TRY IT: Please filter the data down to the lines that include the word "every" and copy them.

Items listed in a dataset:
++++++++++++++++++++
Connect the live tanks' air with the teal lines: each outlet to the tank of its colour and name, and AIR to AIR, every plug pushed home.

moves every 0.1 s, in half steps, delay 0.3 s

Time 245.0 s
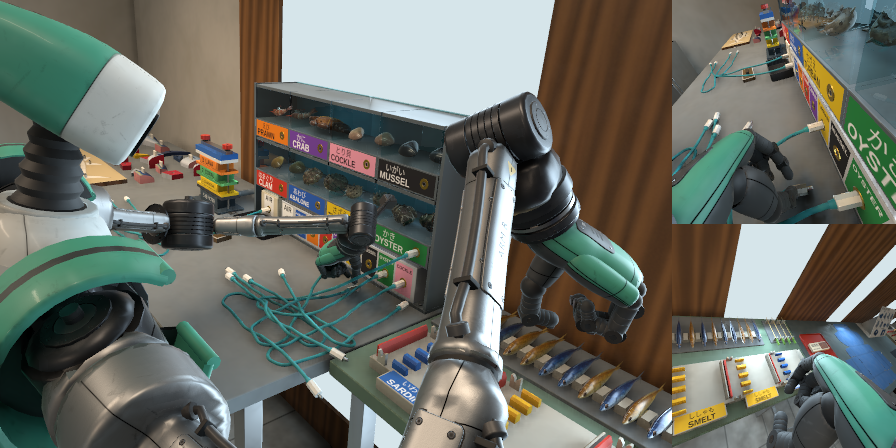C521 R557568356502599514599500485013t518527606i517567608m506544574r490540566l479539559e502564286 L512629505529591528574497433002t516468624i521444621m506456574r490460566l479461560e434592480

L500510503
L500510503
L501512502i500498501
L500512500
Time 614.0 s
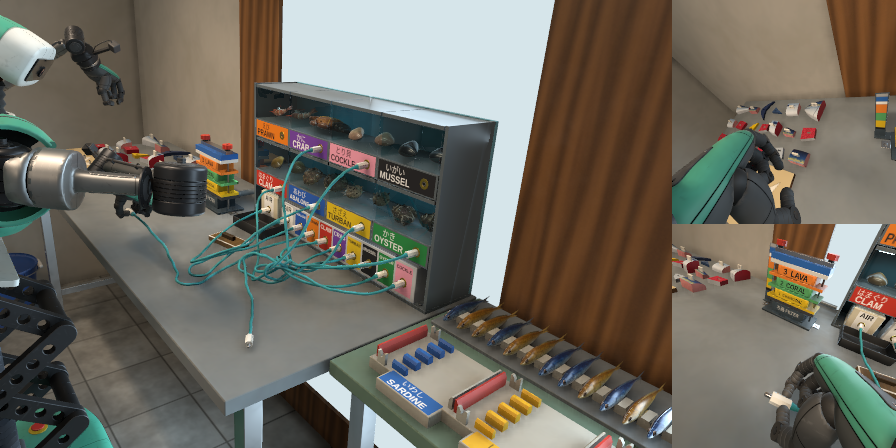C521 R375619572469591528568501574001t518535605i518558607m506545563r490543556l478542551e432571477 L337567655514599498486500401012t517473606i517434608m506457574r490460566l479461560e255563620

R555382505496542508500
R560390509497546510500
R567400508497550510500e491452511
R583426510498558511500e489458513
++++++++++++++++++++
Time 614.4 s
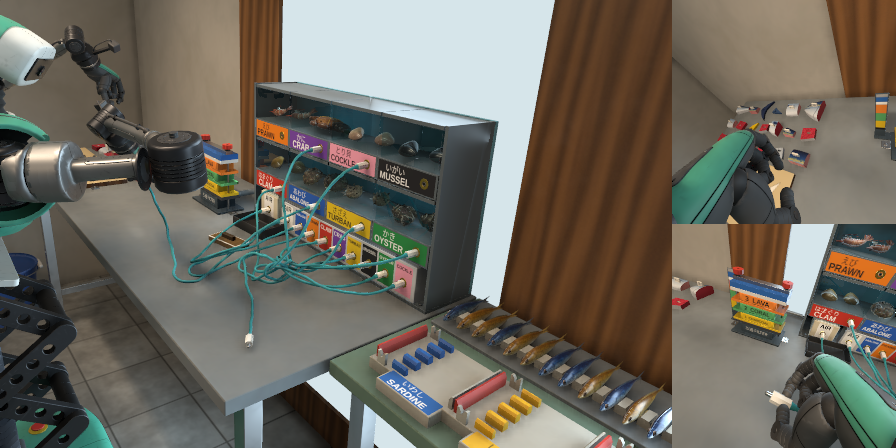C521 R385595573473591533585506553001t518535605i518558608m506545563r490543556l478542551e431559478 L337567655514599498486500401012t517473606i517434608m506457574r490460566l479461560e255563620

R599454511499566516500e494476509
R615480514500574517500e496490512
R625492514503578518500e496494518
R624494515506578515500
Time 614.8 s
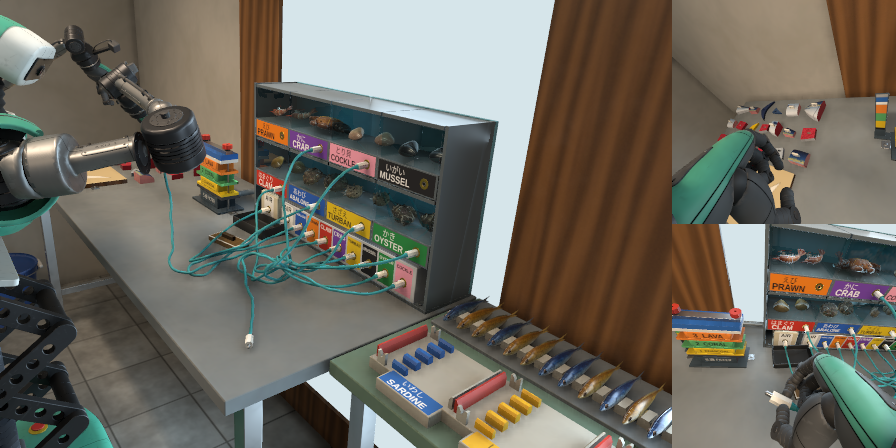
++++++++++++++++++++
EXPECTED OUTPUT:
Connect the live tanks' air with the teal lines: each outlet to the tank of its colour and name, and AIR to AIR, every plug pushed home.
moves every 0.1 s, in half steps, delay 0.3 s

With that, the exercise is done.